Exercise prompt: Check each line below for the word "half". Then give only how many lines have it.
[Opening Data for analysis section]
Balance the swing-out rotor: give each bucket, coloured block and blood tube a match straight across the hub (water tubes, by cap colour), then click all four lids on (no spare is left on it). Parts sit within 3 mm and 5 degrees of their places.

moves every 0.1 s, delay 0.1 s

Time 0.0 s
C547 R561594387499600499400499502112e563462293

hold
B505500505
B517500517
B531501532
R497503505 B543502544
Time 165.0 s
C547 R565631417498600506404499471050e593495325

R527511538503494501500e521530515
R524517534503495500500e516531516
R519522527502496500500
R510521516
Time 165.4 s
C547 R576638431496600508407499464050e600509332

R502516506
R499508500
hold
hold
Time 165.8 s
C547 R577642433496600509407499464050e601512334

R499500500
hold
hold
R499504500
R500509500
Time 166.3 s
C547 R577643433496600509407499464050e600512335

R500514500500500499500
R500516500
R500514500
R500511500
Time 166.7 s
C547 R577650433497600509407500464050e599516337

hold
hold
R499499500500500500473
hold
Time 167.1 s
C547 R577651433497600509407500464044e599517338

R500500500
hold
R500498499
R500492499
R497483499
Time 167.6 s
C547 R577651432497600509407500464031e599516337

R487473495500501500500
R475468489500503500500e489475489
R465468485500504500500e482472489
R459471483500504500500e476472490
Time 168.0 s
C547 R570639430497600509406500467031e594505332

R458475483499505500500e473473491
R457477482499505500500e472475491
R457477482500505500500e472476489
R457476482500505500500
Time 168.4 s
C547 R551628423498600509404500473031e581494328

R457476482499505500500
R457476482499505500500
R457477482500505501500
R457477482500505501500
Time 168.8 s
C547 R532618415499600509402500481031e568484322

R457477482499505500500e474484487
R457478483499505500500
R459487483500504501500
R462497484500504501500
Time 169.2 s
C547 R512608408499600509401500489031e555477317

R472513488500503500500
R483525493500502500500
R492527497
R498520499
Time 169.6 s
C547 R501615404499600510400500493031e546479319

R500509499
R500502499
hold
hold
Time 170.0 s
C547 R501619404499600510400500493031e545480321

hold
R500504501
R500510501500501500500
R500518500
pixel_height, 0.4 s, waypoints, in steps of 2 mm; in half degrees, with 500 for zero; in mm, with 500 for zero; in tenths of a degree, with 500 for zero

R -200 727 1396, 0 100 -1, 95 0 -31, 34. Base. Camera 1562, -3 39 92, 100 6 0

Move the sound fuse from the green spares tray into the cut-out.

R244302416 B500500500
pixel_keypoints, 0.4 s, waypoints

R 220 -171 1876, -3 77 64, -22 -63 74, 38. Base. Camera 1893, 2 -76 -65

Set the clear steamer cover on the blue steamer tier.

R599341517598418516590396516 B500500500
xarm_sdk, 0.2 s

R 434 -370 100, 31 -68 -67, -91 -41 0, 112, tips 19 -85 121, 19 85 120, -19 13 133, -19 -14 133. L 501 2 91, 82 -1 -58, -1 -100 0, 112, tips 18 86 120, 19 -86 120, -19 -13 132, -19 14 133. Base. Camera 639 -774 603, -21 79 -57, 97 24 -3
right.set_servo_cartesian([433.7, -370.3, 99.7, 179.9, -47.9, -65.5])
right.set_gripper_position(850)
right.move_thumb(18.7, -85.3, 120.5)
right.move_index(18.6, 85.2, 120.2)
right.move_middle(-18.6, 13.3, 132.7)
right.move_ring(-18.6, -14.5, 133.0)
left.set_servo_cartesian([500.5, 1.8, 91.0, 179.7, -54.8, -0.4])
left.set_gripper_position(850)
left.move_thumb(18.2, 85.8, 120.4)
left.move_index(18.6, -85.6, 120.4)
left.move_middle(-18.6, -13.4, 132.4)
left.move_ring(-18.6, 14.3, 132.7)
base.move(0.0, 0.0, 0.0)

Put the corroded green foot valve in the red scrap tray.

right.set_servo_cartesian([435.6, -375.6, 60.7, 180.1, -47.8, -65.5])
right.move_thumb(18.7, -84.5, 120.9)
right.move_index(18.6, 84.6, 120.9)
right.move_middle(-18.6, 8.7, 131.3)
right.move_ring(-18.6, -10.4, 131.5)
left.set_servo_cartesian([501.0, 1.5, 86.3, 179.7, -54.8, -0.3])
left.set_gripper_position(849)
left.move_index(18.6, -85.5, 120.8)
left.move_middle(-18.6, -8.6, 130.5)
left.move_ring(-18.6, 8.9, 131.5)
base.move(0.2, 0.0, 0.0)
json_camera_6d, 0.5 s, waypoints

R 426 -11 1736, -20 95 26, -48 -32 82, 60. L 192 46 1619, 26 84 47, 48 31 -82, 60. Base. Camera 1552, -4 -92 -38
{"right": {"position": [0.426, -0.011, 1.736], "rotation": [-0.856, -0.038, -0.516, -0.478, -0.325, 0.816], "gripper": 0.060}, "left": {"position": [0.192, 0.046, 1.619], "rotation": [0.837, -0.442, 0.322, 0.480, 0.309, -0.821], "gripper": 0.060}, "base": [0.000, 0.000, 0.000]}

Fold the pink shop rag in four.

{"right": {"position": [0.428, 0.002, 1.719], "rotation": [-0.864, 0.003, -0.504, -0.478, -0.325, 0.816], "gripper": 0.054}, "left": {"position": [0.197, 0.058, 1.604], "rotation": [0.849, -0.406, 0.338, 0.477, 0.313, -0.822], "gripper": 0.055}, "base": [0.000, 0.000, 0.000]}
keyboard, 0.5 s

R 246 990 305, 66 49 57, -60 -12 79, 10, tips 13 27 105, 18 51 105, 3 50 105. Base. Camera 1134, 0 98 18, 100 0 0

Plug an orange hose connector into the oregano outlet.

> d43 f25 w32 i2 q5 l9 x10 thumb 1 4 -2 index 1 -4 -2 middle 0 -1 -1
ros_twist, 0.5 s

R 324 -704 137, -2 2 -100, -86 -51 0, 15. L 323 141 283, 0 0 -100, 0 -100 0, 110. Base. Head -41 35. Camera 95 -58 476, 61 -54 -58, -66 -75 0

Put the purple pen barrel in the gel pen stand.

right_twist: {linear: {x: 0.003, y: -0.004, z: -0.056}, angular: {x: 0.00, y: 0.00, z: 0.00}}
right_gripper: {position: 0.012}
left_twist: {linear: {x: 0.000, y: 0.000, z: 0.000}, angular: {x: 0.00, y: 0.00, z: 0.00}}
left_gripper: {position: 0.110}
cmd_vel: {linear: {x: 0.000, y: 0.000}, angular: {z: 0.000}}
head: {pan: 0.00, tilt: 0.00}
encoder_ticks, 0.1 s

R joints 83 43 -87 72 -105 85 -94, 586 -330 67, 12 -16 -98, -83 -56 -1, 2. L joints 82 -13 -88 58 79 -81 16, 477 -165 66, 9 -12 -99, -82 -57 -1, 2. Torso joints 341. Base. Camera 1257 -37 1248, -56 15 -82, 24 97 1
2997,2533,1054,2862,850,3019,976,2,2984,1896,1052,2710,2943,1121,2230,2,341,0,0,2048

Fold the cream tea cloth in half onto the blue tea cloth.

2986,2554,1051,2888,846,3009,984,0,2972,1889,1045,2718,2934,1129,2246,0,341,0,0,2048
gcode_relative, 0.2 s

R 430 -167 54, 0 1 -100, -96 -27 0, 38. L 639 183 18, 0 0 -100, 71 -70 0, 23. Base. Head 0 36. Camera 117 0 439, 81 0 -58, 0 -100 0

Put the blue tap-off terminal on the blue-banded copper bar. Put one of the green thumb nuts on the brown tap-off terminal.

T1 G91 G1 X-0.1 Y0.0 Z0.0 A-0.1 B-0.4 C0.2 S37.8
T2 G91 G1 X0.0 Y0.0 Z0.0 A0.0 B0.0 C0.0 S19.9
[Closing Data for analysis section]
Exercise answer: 2